If the workspace details are extracted and you want to restore the workspace with terraform state file, use Workspace Create command. The restore creates a workspace in your account for your reference.

Live synchorization

You can write a script to download the workspaces and import to backup instances or your IBM Cloud® Object Storage bucket.

Your responsibilities for HA and DR

The following information can help you create and continuously practice your plan for HA and DR.

Interruptions in network connectivity and short periods of unavailability of a service might occur. It is your responsibility to make sure that application source code includes client availability retry logic to maintain high availability of the application.

For more information about responsibility ownership between you and IBM Cloud for Schematics, see Your responsibilities in using Schematics.

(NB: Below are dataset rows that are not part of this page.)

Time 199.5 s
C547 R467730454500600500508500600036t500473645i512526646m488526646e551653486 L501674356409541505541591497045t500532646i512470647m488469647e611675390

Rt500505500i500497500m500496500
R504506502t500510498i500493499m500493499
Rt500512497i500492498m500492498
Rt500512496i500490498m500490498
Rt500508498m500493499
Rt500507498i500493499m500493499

Recovery time objective (RTO) and recovery point objective (RPO)

If you accidentally deleted the root key, open a support case for the respective service, and include the following information:

Your service instance's CRN
Your backup Key Protect or HPCS instance's CRN
The new Key Protect or HPCS root key ID
The original Key Protect or HPCS instance's CRN and key ID, if available

See recovering from an accidental key loss for authorization in the Key Protect and HPCS docs.

Change management

Change management includes tasks such as upgrades, configuration changes, and deletion.

Grant users and processes the IAM roles and actions with the least privilege that is required for their work. For more information, see How can I prevent accidental deletion of services?

Consider creating a manual backup before you upgrade to a new version of Schematics.

How IBM supports disaster recovery planning

IBM® takes specific recovery actions for Schematics if a disaster occurs.

How IBM recovers from zone failures

If a zone failure occurs, IBM Cloud automatically resolves the outage when the zone comes back online. At that point, the global load balancer resumes sending API requests to the restored instance node without any customer action required.

A complete failure of any one of the dependent services across all zones in a Multi-Zone Region (MZR) triggers the initiation of the Schematics IT DR plan. This plan facilitates failover to an alternative region or MZR to maintain service continuity. Failover can occur in either direction, transferring all workloads from the failed region to the operating region. The recovery process varies depending on whether the failover is from Master to Slave, or Slave to Master.

How IBM recovers from regional failures

When a region is restored after a failure, IBM attempts to restore the service instance from the regional state that results in no loss of data. The service instance that is restored with the same connection strings.

RTO=few minutes
RPO=0 minutes

If regional state is corrupted, the service restores to the state of the last internal backup. All data that is associated with the service is backed up daily by the service in a cross-region Cloud Object Storage bucket that is managed by the service. A potential for 24 hours of data loss might exist. These backups are not available for customer-managed disaster recovery. When a service is recovered from backups, the instance ID restores so that the clients need not update with new connection strings.

Maximum Acceptable Outage (MAO): Less than 24 hours
Recovery Time Objective (RTO): Less than 24 hours
Recovery Point Objective (RPO): Less than 24 hours in practice recovery time for region failure without data corruption is approximately 1 hour, with a few seconds of potential data loss. Recovery from data correction is by DB restore and takes up to 6 to 8 hours, with up to 24 hours data loss.

When IBM can’t restore the service instance, the customer must restore as described in the disaster recovery section.

How IBM maintains services

All upgrades follow the IBM service and have a recovery plan and rollback process in-place. Regular upgrades for new features and maintenance occur as part of normal operations. Such maintenance can occasionally cause short interruption intervals that are handled by client availability retry logic. Changes are rolled out sequentially, region by region and zone by zone within a region. Updates are backed out at the first sign of a defect.

Complex changes are enabled and disabled with feature flags to control exposure.

Changes that impact customer workloads are detailed in notifications. For more information, see monitoring notifications and status for planned maintenance, announcements, and release notes that impact this service.